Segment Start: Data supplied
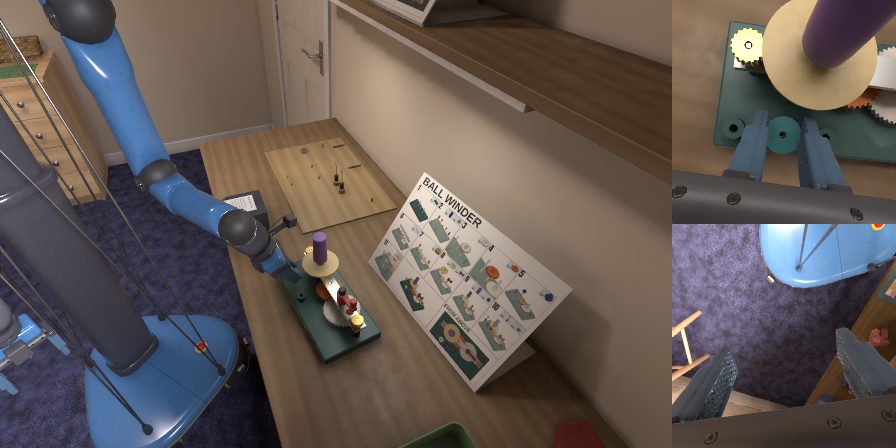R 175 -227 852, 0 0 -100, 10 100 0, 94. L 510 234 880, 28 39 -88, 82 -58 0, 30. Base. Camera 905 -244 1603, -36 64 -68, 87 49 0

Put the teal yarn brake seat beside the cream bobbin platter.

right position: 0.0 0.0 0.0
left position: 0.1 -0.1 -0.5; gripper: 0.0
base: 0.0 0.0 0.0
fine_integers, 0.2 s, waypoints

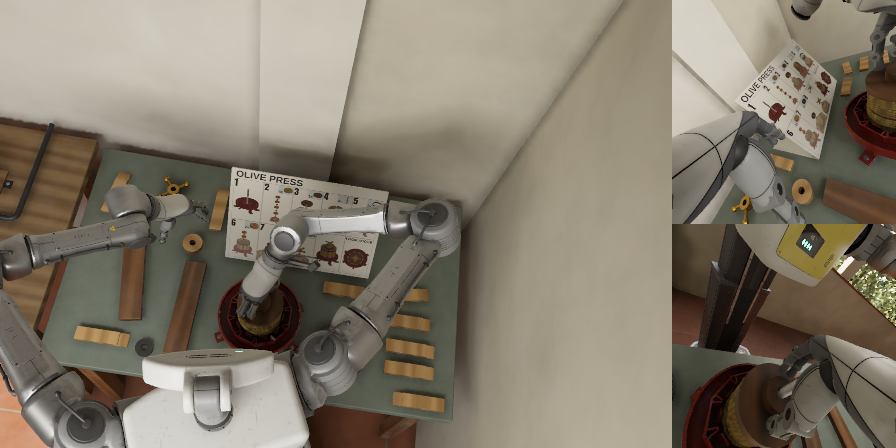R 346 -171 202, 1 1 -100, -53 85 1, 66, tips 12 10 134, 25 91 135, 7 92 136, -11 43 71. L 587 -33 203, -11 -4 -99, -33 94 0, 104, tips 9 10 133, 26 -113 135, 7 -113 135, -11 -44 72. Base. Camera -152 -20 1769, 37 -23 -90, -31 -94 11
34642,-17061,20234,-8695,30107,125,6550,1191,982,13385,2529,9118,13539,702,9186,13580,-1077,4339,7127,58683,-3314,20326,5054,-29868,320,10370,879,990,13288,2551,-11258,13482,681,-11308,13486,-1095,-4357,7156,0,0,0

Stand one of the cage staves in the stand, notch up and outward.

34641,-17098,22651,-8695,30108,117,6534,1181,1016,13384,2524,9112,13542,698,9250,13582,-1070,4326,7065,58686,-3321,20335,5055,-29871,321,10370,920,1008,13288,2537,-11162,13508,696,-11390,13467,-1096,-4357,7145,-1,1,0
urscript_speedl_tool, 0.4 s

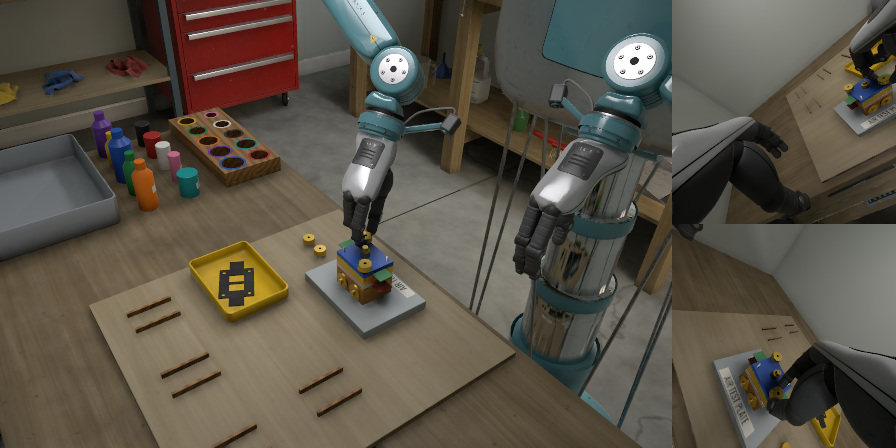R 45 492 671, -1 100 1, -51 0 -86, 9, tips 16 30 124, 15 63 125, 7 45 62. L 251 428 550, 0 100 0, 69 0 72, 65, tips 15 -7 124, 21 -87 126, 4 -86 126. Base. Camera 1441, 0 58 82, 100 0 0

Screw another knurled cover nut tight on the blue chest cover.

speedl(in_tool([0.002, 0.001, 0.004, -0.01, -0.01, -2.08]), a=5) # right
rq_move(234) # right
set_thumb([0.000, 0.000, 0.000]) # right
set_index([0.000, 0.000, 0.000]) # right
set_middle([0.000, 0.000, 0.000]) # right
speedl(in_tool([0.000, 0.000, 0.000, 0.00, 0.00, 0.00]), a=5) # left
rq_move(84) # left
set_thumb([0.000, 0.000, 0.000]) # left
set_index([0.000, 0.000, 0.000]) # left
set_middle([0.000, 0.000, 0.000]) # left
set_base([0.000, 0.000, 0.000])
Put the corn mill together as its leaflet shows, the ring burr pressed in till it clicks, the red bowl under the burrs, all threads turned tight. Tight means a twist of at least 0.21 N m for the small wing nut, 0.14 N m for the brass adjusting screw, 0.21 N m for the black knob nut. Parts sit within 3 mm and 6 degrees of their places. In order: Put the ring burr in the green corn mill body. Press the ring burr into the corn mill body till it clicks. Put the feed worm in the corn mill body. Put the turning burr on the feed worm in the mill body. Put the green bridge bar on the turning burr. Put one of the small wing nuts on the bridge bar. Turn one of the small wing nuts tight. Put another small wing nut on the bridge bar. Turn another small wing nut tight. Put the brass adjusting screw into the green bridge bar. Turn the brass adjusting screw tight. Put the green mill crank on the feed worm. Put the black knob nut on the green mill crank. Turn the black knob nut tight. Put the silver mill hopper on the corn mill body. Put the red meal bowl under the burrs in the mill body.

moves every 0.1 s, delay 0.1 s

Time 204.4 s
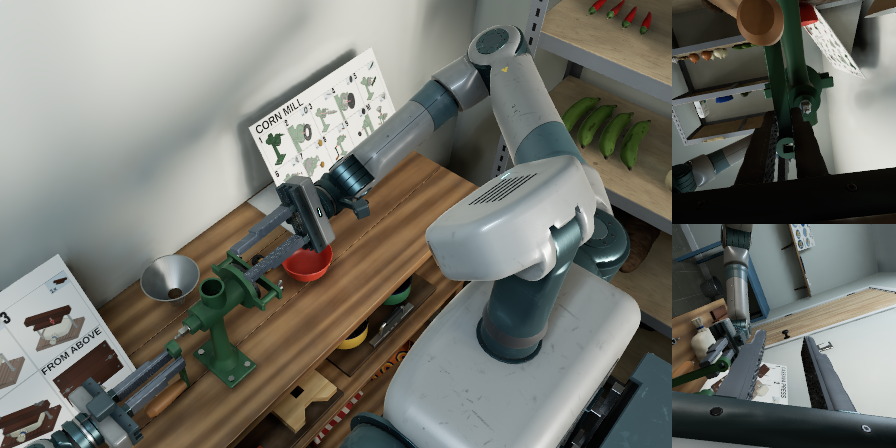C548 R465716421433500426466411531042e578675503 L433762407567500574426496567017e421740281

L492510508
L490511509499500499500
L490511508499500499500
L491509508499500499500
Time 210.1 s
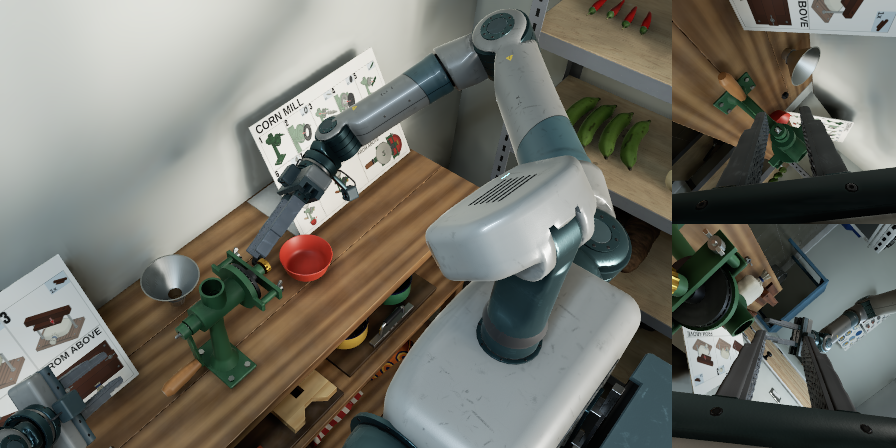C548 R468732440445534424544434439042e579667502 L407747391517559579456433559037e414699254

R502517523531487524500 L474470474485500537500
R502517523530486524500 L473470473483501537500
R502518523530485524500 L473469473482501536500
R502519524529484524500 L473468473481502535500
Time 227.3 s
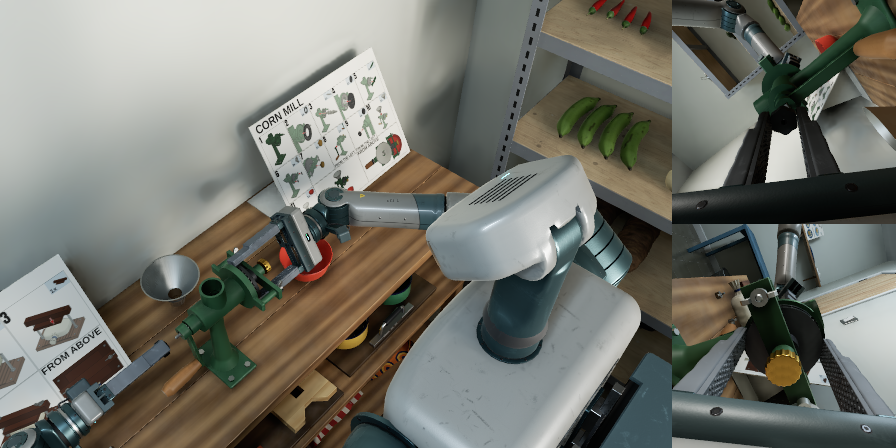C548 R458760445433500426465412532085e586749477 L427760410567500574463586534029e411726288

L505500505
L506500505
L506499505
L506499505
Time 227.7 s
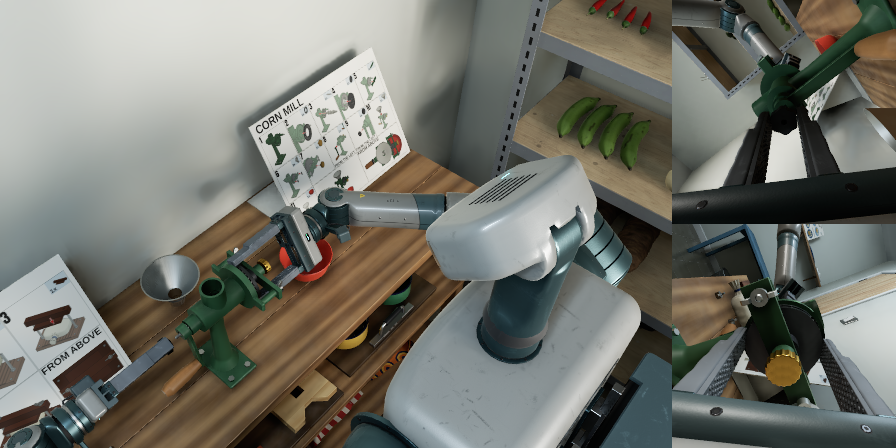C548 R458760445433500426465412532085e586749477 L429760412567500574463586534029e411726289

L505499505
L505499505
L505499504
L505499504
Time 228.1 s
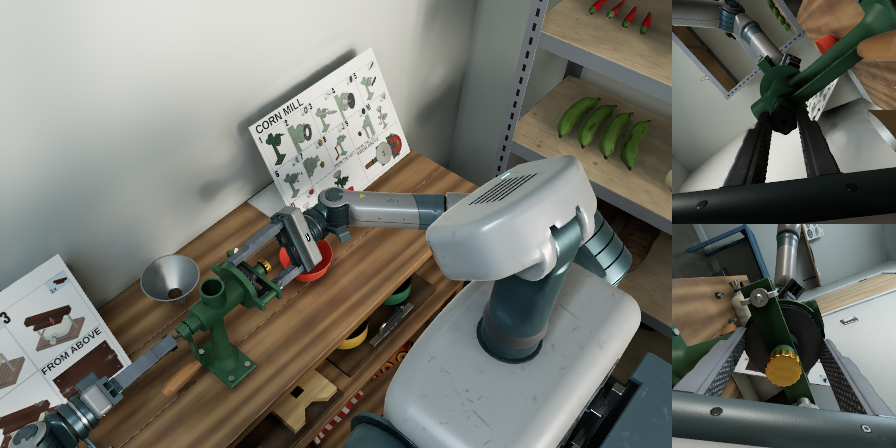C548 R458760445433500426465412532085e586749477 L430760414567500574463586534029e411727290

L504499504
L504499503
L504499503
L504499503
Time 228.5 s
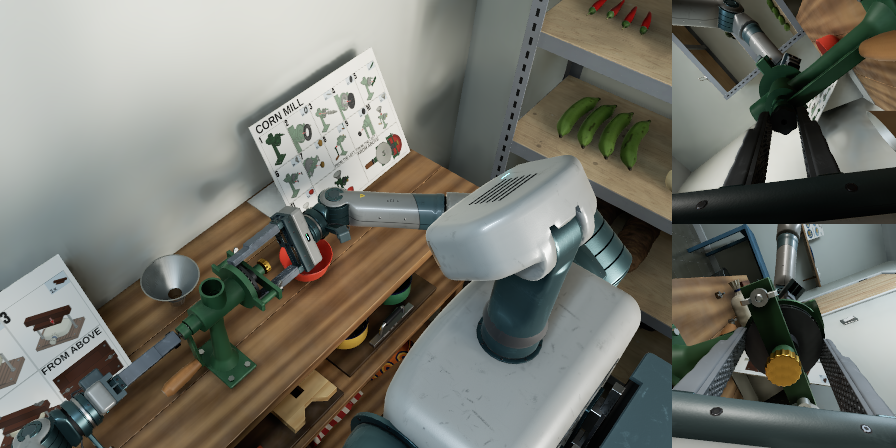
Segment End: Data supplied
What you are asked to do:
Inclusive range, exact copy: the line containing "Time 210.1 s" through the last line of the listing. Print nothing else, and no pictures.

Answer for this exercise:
Time 210.1 s
C548 R468732440445534424544434439042e579667502 L407747391517559579456433559037e414699254

R502517523531487524500 L474470474485500537500
R502517523530486524500 L473470473483501537500
R502518523530485524500 L473469473482501536500
R502519524529484524500 L473468473481502535500
Time 227.3 s
C548 R458760445433500426465412532085e586749477 L427760410567500574463586534029e411726288

L505500505
L506500505
L506499505
L506499505
Time 227.7 s
C548 R458760445433500426465412532085e586749477 L429760412567500574463586534029e411726289

L505499505
L505499505
L505499504
L505499504
Time 228.1 s
C548 R458760445433500426465412532085e586749477 L430760414567500574463586534029e411727290

L504499504
L504499503
L504499503
L504499503
Time 228.5 s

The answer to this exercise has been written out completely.